We also just get used to things. The same cerebral process that makes us tune out background noise and events after prolonged exposure also makes us begin to assume that all net connections are 150K/sec. In much the same way that we soon tune out a ringing alarm after 15 minutes we also tune out the novelty of a fast CPU or wide bandwidth.

Which doesn't explain why we always seem to under-estimate our ability to fill up hard drives and fill bandwidth.

Road to nowhere

Bigger hard drives just let us be less fussy. I'm sure that if you were hard pressed you could find 50-100 MB of space on your drives taken up by things like sounds, movies and other digital flotsam. I have over 500 MB of movies on my hard drive, including a 51MB QuickTime movie of the Spirit of Christmas cartoon that spawned Southpark and several Itchy and Scratchy cartoon from the Simpson's. Do I need these things? No. But I have the space so I keep them around. Lets not even start to discuss the 1.1 GB of mp3 files that reside on my server.

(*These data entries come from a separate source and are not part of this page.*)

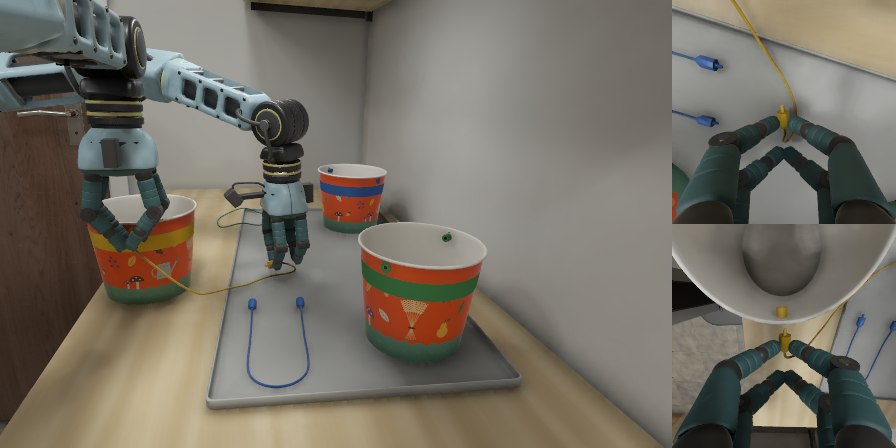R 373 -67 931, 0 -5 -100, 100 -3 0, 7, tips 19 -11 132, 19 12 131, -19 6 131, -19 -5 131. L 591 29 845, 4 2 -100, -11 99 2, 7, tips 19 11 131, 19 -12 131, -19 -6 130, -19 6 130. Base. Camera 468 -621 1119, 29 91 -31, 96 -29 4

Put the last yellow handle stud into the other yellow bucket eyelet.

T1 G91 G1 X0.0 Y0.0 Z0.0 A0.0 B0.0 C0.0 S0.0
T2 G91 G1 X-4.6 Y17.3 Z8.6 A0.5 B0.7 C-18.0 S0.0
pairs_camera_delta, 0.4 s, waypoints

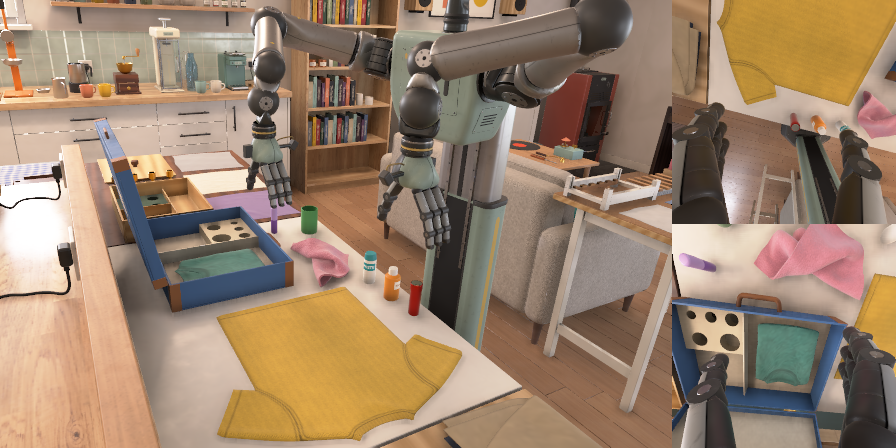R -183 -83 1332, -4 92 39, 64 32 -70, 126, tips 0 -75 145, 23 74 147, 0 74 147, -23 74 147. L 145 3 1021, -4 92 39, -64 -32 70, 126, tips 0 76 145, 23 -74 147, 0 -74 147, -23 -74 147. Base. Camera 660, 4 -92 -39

Our inability to comprehend our storage and bandwidth needs is also complicated by the fact that we are on the cusp of a technological revolution and we are still trying to determine what we are going to do with our computers and how they are going to evolve. The last 20 years have seen the development of individual computing stations and what we are currently experiencing is the evolution of a global network. Not only does this network expand the amount of material we have access to (and therefore the amount of data we want to store) but it also increases the amount of material produced.

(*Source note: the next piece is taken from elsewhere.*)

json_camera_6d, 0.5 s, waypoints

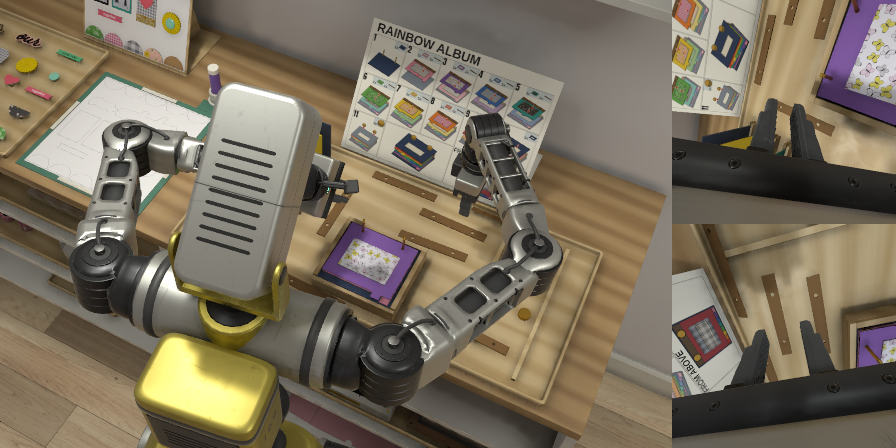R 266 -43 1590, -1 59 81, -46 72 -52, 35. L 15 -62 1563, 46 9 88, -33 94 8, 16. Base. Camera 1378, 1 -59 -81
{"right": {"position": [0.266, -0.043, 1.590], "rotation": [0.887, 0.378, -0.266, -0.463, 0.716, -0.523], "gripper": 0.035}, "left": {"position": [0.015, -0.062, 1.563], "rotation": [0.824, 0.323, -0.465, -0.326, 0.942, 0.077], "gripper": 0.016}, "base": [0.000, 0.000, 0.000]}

This website is a product of that network. The principals live in different countries, the writers are spread out all over the globe and the site is viewed through a network infrastructure that didn't exist 5 years ago. 5 years ago the opportunity for the material on this site to be created and published didn't exist. So the 260+ articles on Director Online and the hard drive space they take up are a direct result of the expansion of the Internet.

An expansion that continues.

Which hopefully explains why I get all weird when I think about having to use a modem and why I am going to be a very, very happy geek when the phone company comes around to reconnect the ADSL line.

Zac Belado is a programmer, web developer and rehabilitated ex-designer based in Vancouver, British Columbia. He currently works as an Application Developer for a Vancouver software company. His primary focus is web applications built using ColdFusion. He has been involved in multimedia and web-based development, producing work for clients such as Levi Straus, Motorola and Adobe Systems. As well, he has written for the Macromedia Users Journal and been a featured speaker at the Macromedia Users Convention.